Many photos are “easy wins”, the correct class is confidently top-1.
For borderline cases, the right class often sits in the top-k; a little text-guided reasoning helps pick the winner.
Doing this conditionally keeps the common case fast while improving the hard cases.

InsectAgent Pipeline

Fig. 1: InsectAgent pipeline. A fast vision model proposes candidates; a VLM is used, only when needed, to compare the image against compact species cues.

Pipeline components (at a glance)

1) Vision model → top-k logits A compact CNN (say, ResNet-18) produces logits and a ranked list of species candidates.
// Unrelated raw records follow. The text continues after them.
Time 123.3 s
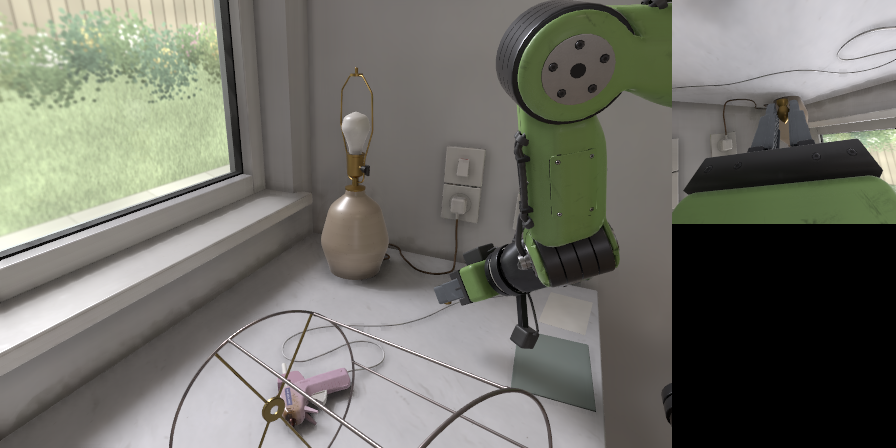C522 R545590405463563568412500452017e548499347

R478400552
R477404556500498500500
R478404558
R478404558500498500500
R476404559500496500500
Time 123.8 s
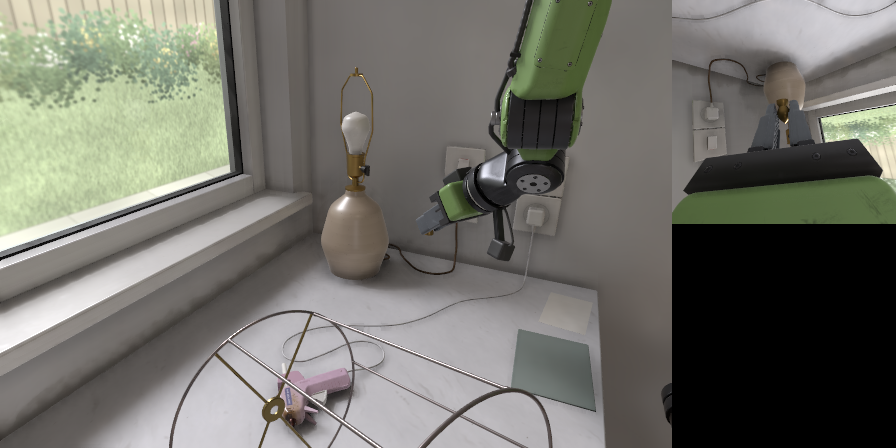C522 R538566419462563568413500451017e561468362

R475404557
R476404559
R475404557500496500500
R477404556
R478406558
If the top-1 confidence ≥ τ (a configurable threshold), we return that label immediately.

2) Dynamic information augmentation (conditional) If confidence is low, the system fetches short, visual-first cue cards for the top-k species (e.g., “yellow-black banding,” “hind-wing ocelli,” “clubbed antennae”) from a knowledge base.

3) Multimodal reasoning A MLLM compares the input image with those cue cards, weighs evidence, and selects the best match—often correcting near-misses among visually similar species.

Results

On-device variants (FastVLM) on iPhone 16 Pro (8 GB RAM)
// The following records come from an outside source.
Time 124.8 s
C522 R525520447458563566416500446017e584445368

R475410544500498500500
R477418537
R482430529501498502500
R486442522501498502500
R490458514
100 random insect images from IP102; average end-to-end latency includes conditional runs when triggered. “Out of Memory” means the variant exceeded practical memory limits for our setup.

Method	Latency (s)	Accuracy (%)
ResNet-18 only	0.150	46.47
ResNet-18 + FastVLM 0.5B	3.016	51.18
ResNet-18 + FastVLM 1.5B	7.205	57.06
ResNet-18 + FastVLM 7B	Out of Memory	Out of Memory

Notes.

The threshold τ governs how often the VLM is invoked: higher τ → more VLM calls (better accuracy, higher latency); lower τ → fewer calls (faster, slightly lower accuracy).
The 0.5B and 1.5B VLMs provide a meaningful accuracy bump over vision-only while remaining feasible on device.
For broader benchmarks and ablations (e.g., different top-k sizes, cue length), see the paper .

Video demo

Fig. 2: Demo of the conditional pipeline in action on an iPhone 16 Pro.

Conclusion & next steps

Pairing a fast vision model with conditional multimodal reasoning gives the best of both worlds on mobile: quick answers when the photo is clear and expert-like judgment when species look alike—without relying on flaky field networks.

What’s next:

Richer cue cards — concise, visual-first snippets per class (color/venation/antennae/legs).
More classes & field data — expand coverage and robustness with diverse outdoor images.
Explainability UI — “why not this species?” side-by-side comparisons to aid learning and trust.
Lightweight field guides — offline mini-guides for common pests and pollinators.